Mahasiswa UB Diduga Jadi Penggalang Dana untuk ISIS, Ini Respons Wali Kota Malang Sutiaji - Tugujatim.id

Mahasiswa UB Diduga Jadi Penggalang Dana untuk ISIS, Ini Respons Wali Kota Malang Sutiaji

  • Bagikan
Mahasiswa UB. (Foto: M. Sholeh/Tugu Malang)
Wali Kota Malang Sutiaji menanggapi mahasiswa UB diciduk Densus 88. (Foto: M. Sholeh/Tugu Malang)

MALANG, Tugujatim.id – Mahasiswa Universitas Brawijaya (UB) Kota Malang berinisial IA, 22, ditangkap Densus 88 karena diduga terlibat sebagai aktivis teroris ISIS di Indonesia. Mahasiswa UB ini ditangkap di rumah kosnya kawasan Dinoyo, Kota Malang, Selasa (24/05/2022). Tugasnya dalam ISIS berperan sebagai pengumpul dana.

Atas peristiwa penangkapan mahasiswa UB yang aktif di kampus ini, Wali Kota Malang Sutiaji pun angkat bicara.

“Saya sudah berkali-kali saya menyampaikan, pendidikan karakter itu penting. Ketika dikuatkan pendidikan karakternya, maka saya kira tidak ada yang gampang terprovokasi,” kata Sutiaji pada Kamis (26/05/2022).

Dia mengatakan, pengaruh organisasi teroris akan terus ada dan bermunculan jika tak dibentengi. Menurut dia, keberadaan organisasi ini juga sulit dideteksi.

“Caranya untuk menuntaskan itu dengan bagaimana revolusi paradigma pendidikan kita, tidak hanya verbalis,” ujarnya.

Dia melanjutkan, program merdeka belajar itu agar tidak gampang terpengaruh teroris.

“Sekarang dengan adanya merdeka belajar itu, anak diajak dihadapkan pada tantangan nyata. Harus ada supaya dia tidak gampang terpengaruh teroris hingga aliran ekstrem kanan dan kiri,” imbuhnya.

Sutiaji juga mengatakan, pihaknya akan menguatkan komunikasi dengan perguruan tinggi di Kota Malang.
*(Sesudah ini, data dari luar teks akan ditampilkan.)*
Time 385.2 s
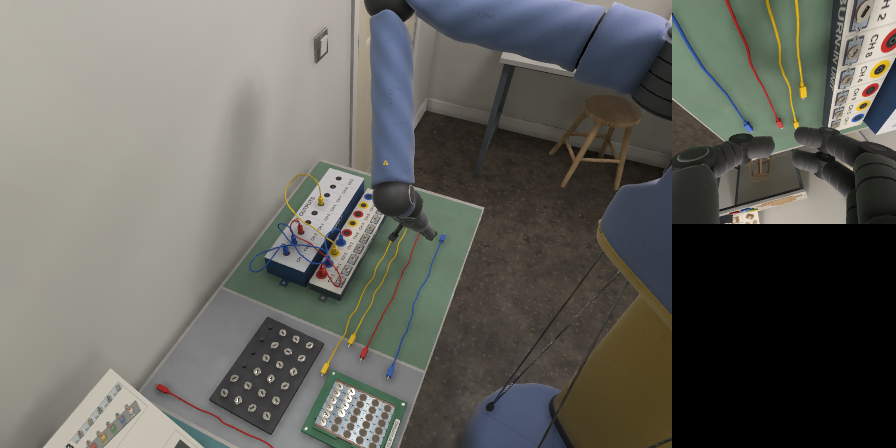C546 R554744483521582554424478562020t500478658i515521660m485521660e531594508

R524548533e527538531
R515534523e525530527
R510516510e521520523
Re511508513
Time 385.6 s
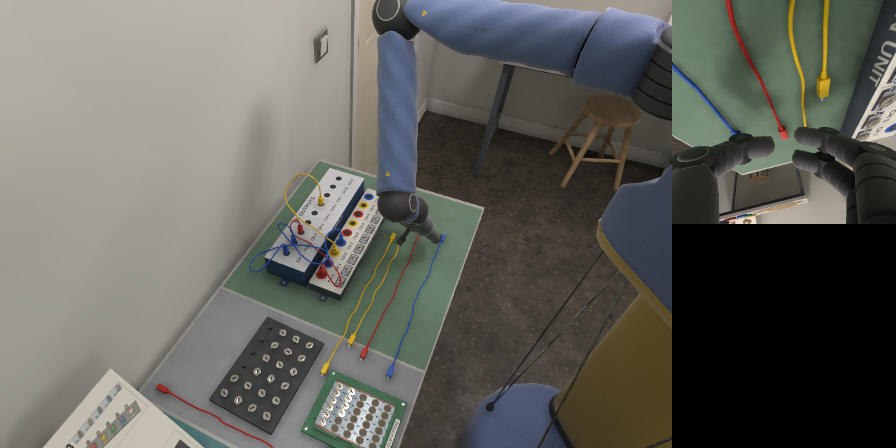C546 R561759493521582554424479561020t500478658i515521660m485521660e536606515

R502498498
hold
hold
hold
Jadi, koordinasi pencegahan kasus serupa bisa dioptimalkan.

“Beberapa bulan lalu kan sebenarnya sudah dilakukan seminar kerja sama BNPT dengan perguruan tinggi di Malang,” jelasnya.
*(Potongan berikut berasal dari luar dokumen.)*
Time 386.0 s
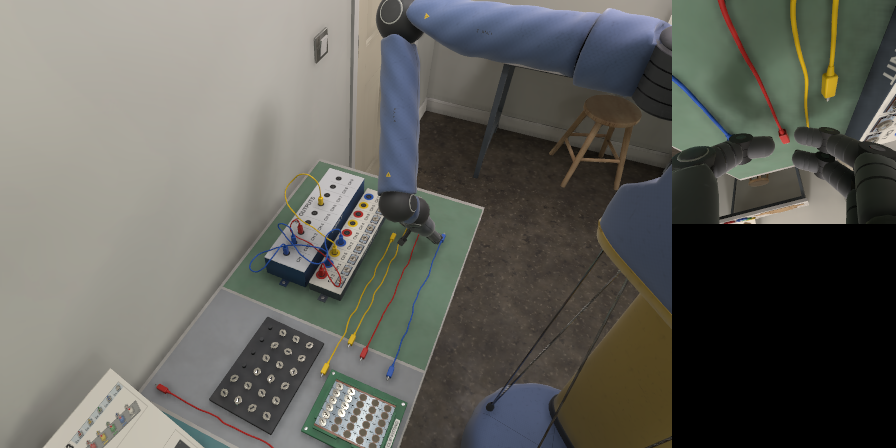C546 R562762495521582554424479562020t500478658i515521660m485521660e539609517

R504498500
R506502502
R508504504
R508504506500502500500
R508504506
Istri dari Widayati Sutiaji ini melanjutkan, beberapa kejadian kasus teroris memang terjadi di Kota Malang.

“Artinya, sudah ada tengara kenapa dilakukan di sini. Dulu ISIS deklarasinya di sini. dr Azhari juga tertangkap di Malang, tapi bukan orang Malang. Karena itu harus ada kewaspadaan masyarakat,” imbuhnya.

Dia juga meminta, perangkat RT-RW harus lebih memperkuat pengawasan terhadap warga pendatang. Salah satunya melalui pendataan penghuni rumah kos tiap wilayah.
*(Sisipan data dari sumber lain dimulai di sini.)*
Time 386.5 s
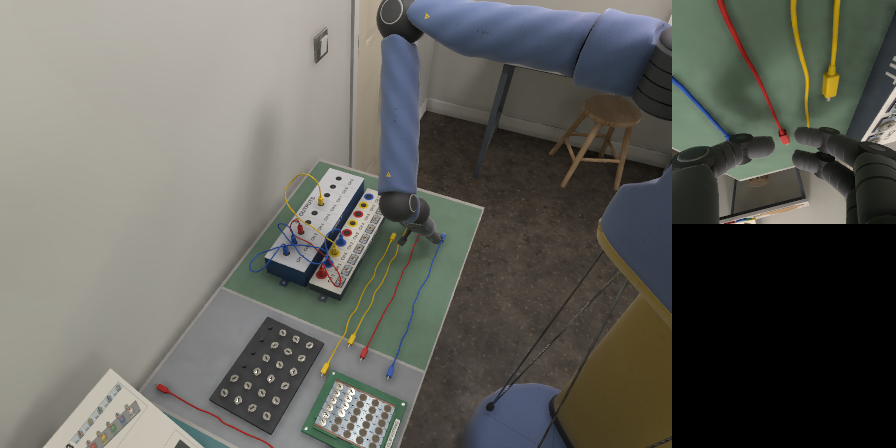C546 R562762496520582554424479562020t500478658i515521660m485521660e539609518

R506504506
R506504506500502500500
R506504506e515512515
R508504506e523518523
“Untuk itu saya minta ke waspadaan untuk semuanya. Mulai dari Pak RT, Pak RW, terutama orang tua juga,” tuturnya.

Densus 88 Tangkap Mahasiswa UB, Wakil Rektor: Mahasiswa Kategori Cerdas IPnya di atas 3

Diberitakan sebelumnya, belasan petugas lengkap dengan senjata laras panjang menangkap terduga teroris di  Kota Malang. Para petugas sempat menjaga pintu masuk gang tepatnya di Jalan Dinoyo Permai, Kelurahan Dinoyo, Kecamatan Lowokwaru.

Para petugas melakukan pengamanan sejak dari ujung gang, lalu melakukan penggeledahan barang bukti milik terduga simpatisan teroris di rumah kos itu. Saat penggeledahan warga dilarang melintas.

Makky Trisuwanto, Ketua RW 06 Kelurahan Dinoyo, mengaku kaget saat diminta petugas Densus 88 untuk mengikuti proses penggeledahan itu. Memang, dia dijadikan sebagai saksi penggeledahan dan pengambilan barang bukti.

“Penangkapannya saya tidak tahu kapan tepatnya. Saya saat itu hanya sebagai saksi pengambilan barang bukti saja,” ungkapnya saat ditemui pada Selasa (24/05/2022).